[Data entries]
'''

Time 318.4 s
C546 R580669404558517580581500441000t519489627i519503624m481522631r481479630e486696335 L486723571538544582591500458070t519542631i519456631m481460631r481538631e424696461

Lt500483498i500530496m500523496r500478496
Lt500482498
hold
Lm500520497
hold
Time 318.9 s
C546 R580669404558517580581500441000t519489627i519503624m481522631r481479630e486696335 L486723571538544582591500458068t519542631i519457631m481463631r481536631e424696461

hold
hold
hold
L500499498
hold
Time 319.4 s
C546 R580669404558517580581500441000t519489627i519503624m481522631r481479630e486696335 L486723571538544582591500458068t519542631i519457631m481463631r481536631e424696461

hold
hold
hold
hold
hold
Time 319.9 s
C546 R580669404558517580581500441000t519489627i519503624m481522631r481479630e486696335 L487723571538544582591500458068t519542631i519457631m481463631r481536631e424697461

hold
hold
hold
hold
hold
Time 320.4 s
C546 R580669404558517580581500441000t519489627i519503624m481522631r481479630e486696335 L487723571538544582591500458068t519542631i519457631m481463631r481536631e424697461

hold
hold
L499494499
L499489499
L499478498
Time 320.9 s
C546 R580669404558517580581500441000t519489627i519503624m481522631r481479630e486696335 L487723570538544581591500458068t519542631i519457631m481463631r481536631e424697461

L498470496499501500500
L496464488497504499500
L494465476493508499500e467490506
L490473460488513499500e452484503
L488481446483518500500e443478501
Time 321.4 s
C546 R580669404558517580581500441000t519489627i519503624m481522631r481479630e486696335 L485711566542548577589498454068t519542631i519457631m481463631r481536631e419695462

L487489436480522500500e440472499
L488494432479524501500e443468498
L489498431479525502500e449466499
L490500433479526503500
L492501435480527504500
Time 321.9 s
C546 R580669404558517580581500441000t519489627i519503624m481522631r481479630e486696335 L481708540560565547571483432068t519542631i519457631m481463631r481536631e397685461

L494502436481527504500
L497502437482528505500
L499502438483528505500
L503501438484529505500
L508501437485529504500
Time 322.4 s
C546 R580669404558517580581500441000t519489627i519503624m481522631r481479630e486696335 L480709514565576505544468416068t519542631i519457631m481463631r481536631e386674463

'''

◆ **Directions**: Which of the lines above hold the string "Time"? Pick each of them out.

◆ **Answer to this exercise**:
Time 318.4 s
Time 318.9 s
Time 319.4 s
Time 319.9 s
Time 320.4 s
Time 320.9 s
Time 321.4 s
Time 321.9 s
Time 322.4 s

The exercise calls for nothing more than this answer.